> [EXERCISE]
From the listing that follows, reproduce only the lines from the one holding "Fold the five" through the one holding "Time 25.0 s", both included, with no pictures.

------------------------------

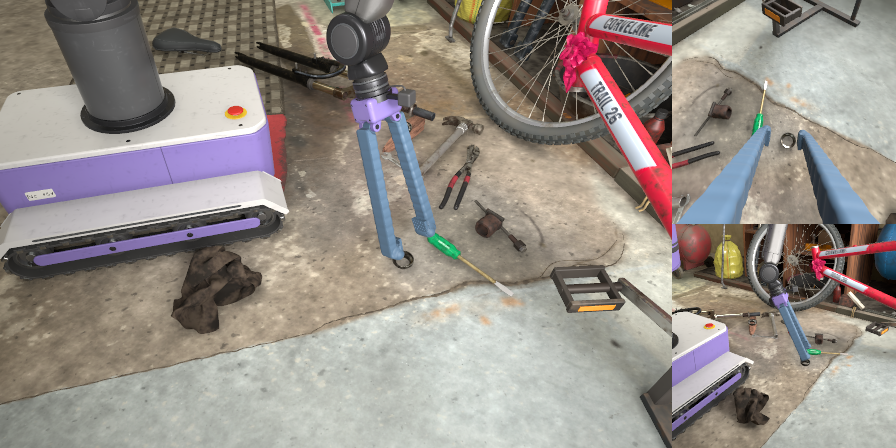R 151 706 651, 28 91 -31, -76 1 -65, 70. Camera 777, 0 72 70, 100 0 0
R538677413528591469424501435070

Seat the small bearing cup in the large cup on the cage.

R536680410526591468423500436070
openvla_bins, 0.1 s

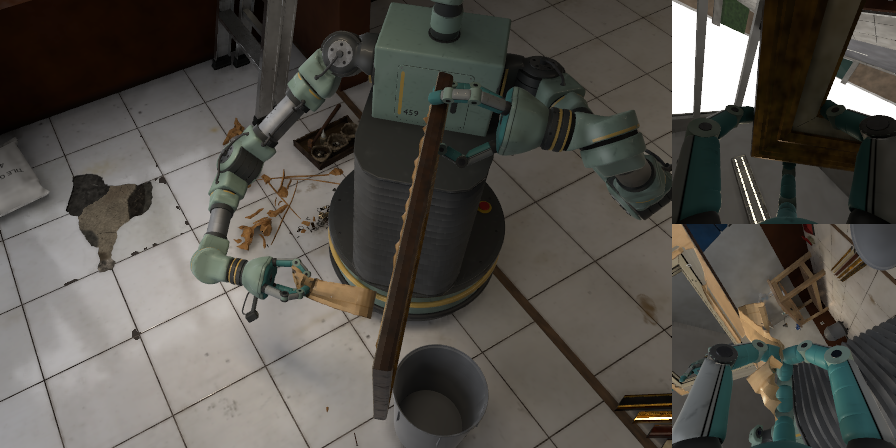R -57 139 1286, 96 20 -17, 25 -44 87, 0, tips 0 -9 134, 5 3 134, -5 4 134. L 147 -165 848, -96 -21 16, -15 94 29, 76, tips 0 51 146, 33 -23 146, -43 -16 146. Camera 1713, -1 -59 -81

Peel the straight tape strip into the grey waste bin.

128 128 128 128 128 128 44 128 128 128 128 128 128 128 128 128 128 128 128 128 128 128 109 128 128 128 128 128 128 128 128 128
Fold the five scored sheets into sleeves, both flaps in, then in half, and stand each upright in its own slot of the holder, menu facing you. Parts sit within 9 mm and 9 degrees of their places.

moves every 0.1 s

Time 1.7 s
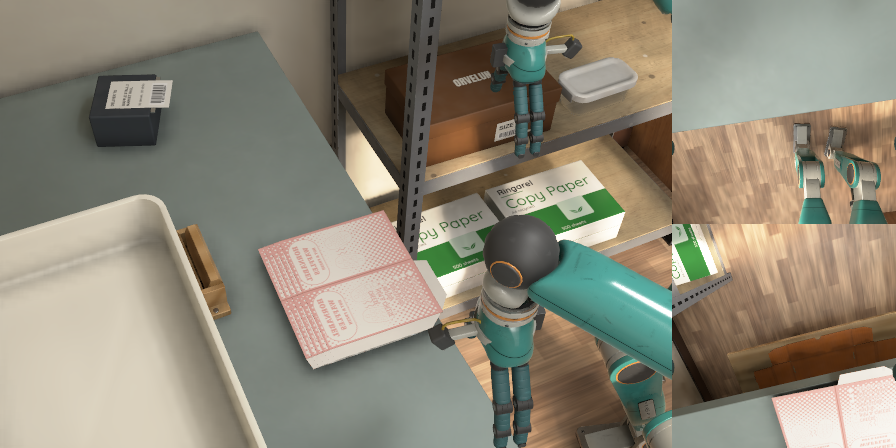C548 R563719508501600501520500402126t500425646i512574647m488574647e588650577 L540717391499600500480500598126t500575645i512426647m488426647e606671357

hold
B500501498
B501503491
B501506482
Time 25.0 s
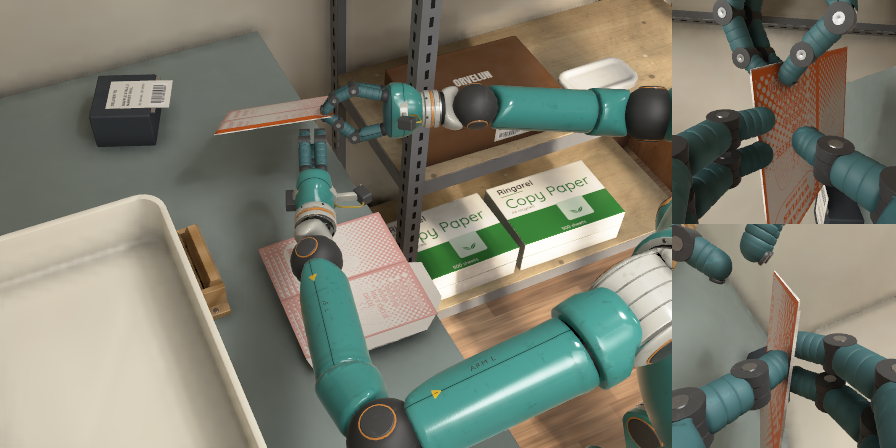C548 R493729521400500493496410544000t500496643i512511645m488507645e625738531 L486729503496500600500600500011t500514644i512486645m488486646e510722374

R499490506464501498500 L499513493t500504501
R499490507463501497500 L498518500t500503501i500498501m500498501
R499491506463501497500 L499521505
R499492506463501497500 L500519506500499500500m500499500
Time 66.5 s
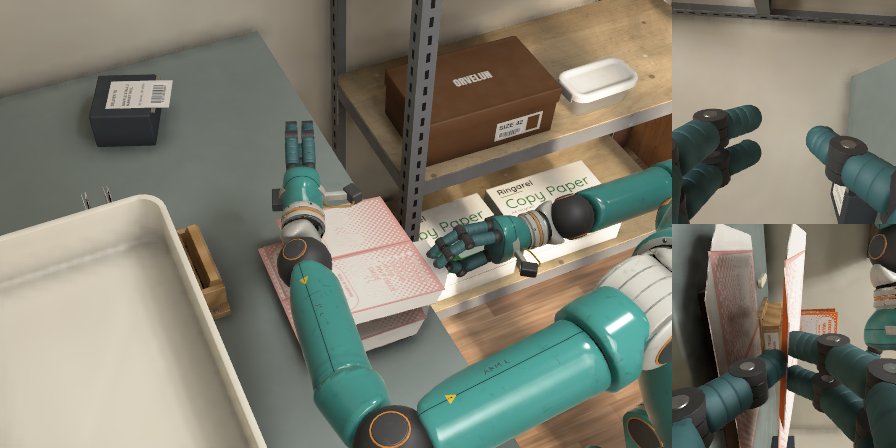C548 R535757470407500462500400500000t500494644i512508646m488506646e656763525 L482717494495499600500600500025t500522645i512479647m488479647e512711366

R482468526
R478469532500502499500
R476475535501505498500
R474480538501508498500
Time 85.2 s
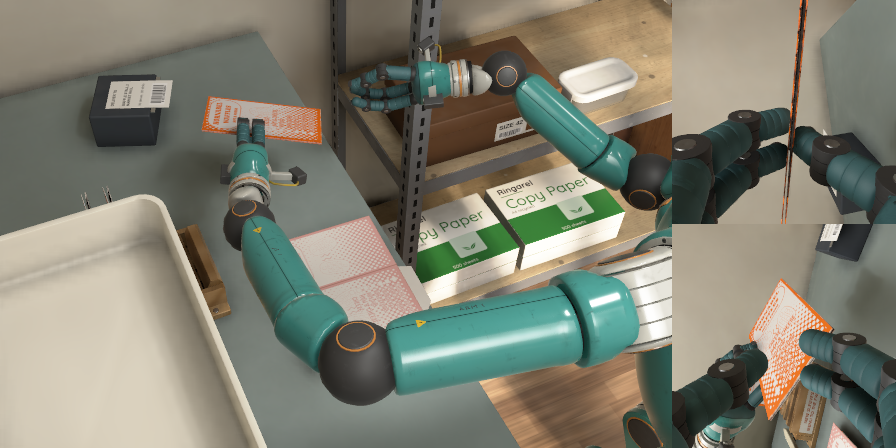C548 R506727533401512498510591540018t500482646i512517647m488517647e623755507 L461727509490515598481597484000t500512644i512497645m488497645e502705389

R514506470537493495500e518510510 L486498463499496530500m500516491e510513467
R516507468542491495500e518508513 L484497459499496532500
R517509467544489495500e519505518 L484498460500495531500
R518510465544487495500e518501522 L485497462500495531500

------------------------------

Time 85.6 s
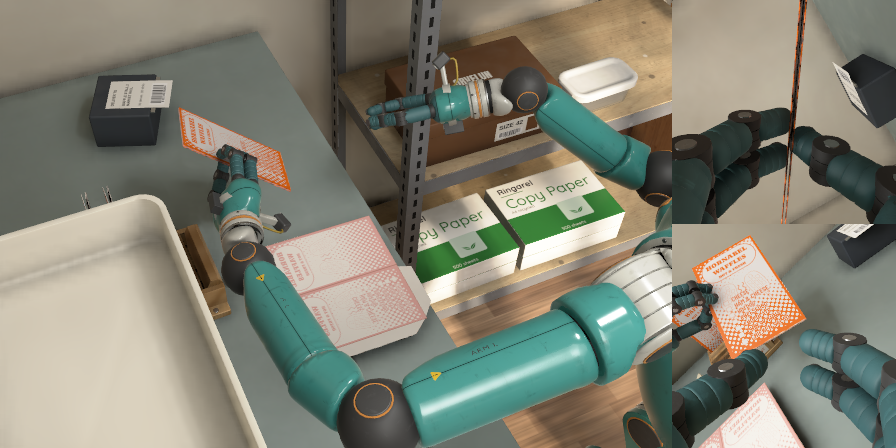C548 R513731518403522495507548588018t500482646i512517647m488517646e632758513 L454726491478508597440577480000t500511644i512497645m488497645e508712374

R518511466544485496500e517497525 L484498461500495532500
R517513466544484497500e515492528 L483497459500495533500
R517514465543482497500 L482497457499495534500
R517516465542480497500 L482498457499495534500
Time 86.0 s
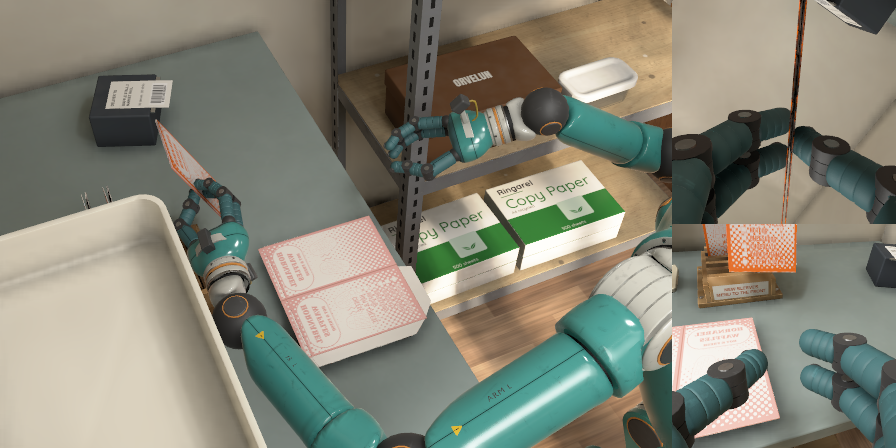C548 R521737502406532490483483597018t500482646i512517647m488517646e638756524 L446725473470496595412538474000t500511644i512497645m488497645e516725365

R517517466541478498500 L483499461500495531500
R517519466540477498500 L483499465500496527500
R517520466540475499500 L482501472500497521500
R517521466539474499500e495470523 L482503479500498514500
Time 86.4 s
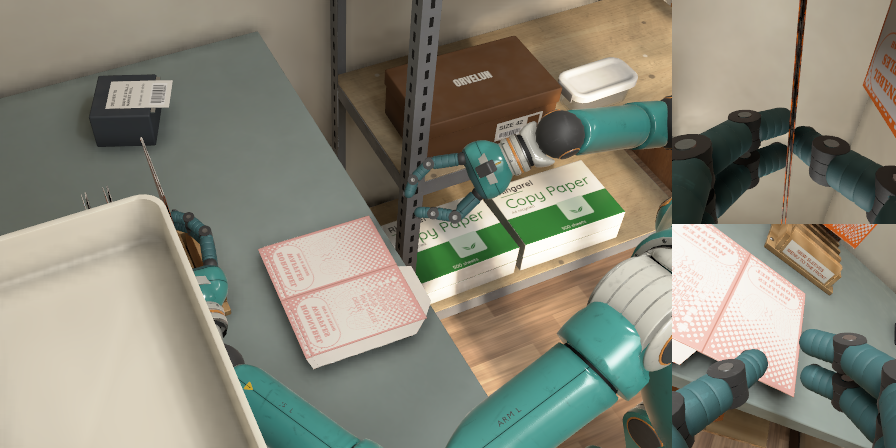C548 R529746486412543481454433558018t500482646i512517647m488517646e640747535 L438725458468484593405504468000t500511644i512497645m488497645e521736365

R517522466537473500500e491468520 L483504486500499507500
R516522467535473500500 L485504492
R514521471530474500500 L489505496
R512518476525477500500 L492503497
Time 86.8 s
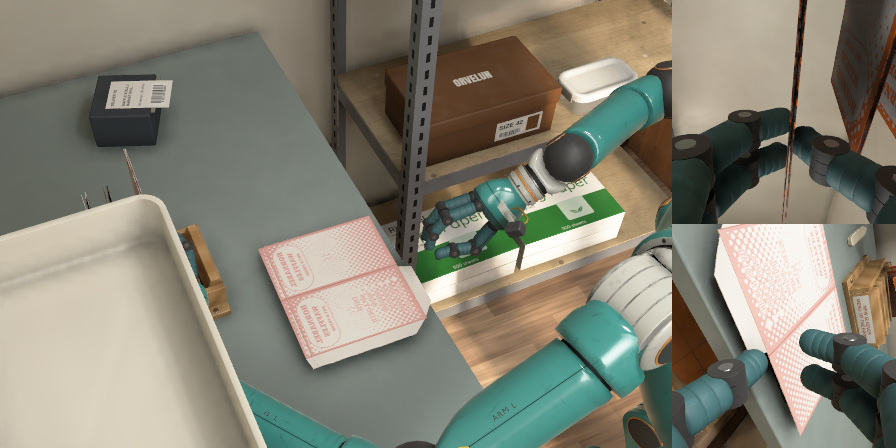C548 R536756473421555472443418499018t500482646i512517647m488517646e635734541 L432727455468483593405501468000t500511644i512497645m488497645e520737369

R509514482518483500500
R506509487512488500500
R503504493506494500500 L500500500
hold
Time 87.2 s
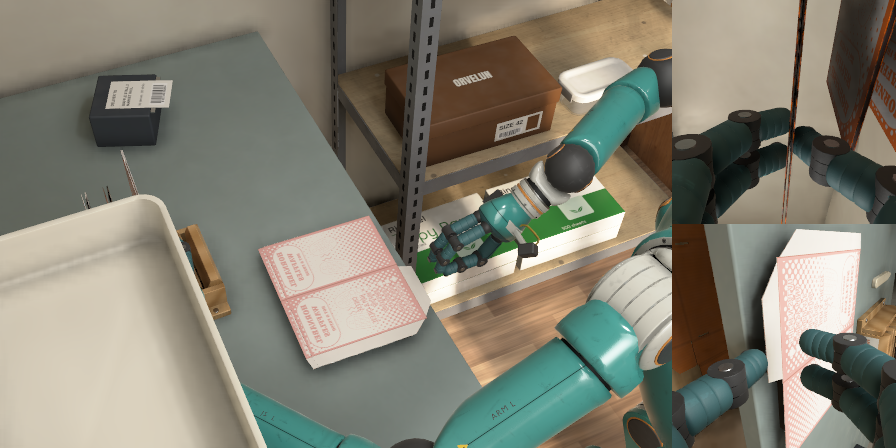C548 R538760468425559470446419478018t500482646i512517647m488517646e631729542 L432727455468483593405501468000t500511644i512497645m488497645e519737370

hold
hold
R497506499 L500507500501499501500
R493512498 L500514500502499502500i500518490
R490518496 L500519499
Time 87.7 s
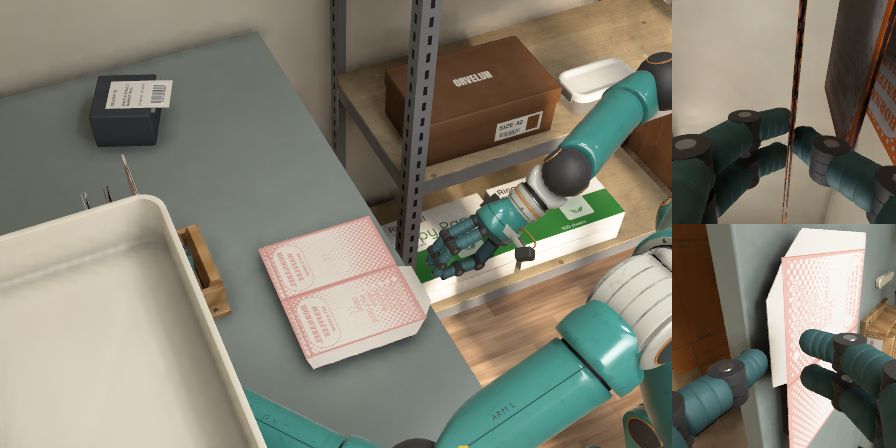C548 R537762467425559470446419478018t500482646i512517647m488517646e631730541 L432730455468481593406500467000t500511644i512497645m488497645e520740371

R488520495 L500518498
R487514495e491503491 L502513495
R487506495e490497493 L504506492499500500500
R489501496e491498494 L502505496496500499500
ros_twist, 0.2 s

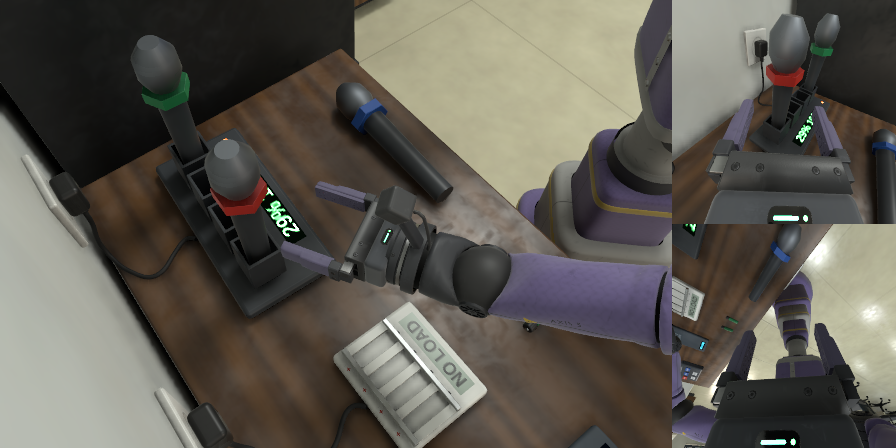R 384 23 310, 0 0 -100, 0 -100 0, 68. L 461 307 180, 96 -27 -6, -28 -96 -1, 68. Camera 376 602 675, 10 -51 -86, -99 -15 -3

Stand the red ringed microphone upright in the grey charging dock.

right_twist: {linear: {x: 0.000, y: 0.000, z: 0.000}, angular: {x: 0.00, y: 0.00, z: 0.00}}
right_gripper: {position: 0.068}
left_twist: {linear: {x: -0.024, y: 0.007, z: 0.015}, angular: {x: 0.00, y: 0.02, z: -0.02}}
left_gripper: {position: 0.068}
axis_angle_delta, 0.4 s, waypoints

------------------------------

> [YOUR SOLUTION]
Fold the five scored sheets into sleeves, both flaps in, then in half, and stand each upright in its own slot of the holder, menu facing you. Parts sit within 9 mm and 9 degrees of their places.

moves every 0.1 s

Time 1.7 s
C548 R563719508501600501520500402126t500425646i512574647m488574647e588650577 L540717391499600500480500598126t500575645i512426647m488426647e606671357

hold
B500501498
B501503491
B501506482
Time 25.0 s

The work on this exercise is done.